A pesquisadora afirma que o risco de contágio é maior em ambientes confinados como o de Ary Franco.“Em vez de duas a três, deve ser cinco a dez o número de pessoas contaminadas a partir de um caso”, diz. “Então, em um período de 15 dias, você vai ter 90 casos, e esses 90 vão contaminar outros cinco a dez. Isso vai levar a uma multiplicação de casos absurda”, explica.
Segundo levantamento feito pela Folha de S.Paulo com dados do Departamento Penitenciário Nacional (Depen), foram contabilizados até o dia 5 de maio 239 detentos infectados e 13 óbitos pelo coronavírus no sistema carcerário brasileiro. O Rio teve o primeiro óbito pela doença reconhecido oficialmente em 15 de abril.
Natália Damazio, do Mecanismo Estadual de Prevenção e Combate à Tortura (MEPCT-RJ), diz que é necessário atuar imediatamente para proteger os mais vulneráveis. “A gente está falando de um sistema muito superlotado. Então a medida prioritária que a gente indica como contenção de óbitos para coronavírus no sistema é a garantia de prisão domiciliar para os presos em grupos de risco”, diz.
Enquanto isso, Oliveira, que monitora diariamente o sistema pelo Sindicato dos Inspetores Penitenciários, avalia que o quadro é pior do que se imagina. “Vai ter contaminação. Vai ter contágio e vai ter subnotificação de casos. Nós vamos ter milhões de subnotificações [no Brasil] porque não tem exame para todo mundo. Não tem nem para funcionário [na prisão]. Você acha que o governo vai fazer exame de preso, podendo fazer exame de cidadão?”, pergunta.

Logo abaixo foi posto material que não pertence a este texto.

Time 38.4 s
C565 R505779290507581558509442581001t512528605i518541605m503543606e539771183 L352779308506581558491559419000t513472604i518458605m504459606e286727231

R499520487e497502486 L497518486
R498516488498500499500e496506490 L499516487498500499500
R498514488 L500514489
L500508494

Dentro do presídio, Adriano viu de perto o tratamento clínico dispensado aos detentos. “Não testavam ninguém, não tinha nem negócio pra fazer exame de sangue lá.” Os três presos com suspeita de coronavírus na galeria F “só foram isolados depois de duas, três semanas indo e vindo da enfermaria”, conta Adriano. “Eles chegavam lá e não tinha ninguém pra atender, aí voltava para a cela de novo”, diz. “Lá eles falam que ir para enfermaria é só em último caso, só quase em caso de morte”, revela.

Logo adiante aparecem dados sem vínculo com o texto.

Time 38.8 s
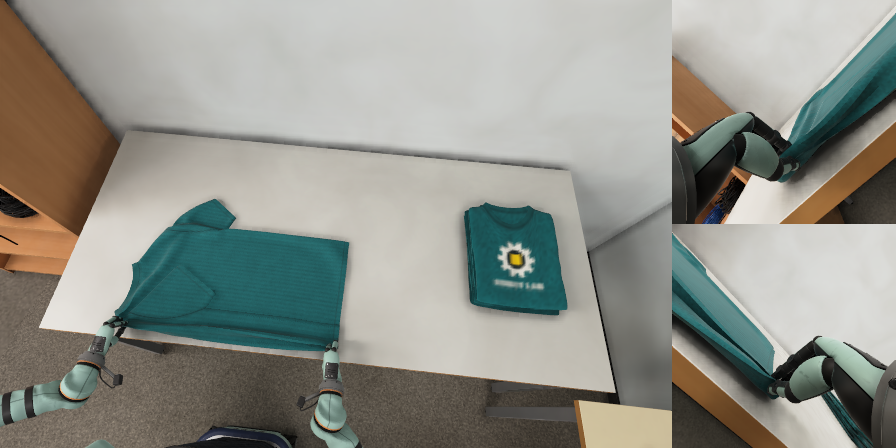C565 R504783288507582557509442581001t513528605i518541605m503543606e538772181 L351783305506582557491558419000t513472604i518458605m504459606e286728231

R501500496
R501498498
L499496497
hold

Para o defensor público Ricardo André de Souza, que cuidou do caso de Adriano, a solução é o esvaziamento do presídio. “Você tem uma realidade nacional – e no Rio de Janeiro não é diferente – de abuso sistemático do uso da prisão preventiva. Por qualquer coisa o sujeito fica preso”, diz o defensor. “A medida que pode ser adotada para mitigar o problema é o esvaziamento. É a liberação e antecipação de saída das pessoas.” Preso um mês a mais do que deveria, o caso de Adriano chegou a juízo em 28 de fevereiro, quando foi determinado que poderia responder ao processo em liberdade. Souza explica a razão do atraso. Segundo o defensor, Adriano tinha sido preso quando era menor de idade e carregava ainda em seu nome uma pendência relacionada a esse processo, mas o prejuízo deveria ter sido esclarecido em no máximo três dias. “Essa questão da pandemia gerou uma confusão no funcionamento do Poder Judiciário, e esse rapaz ficou preso quase um mês além da ordem de soltura. A gente tem outras situações aqui também análogas à desse rapaz”, diz o defensor.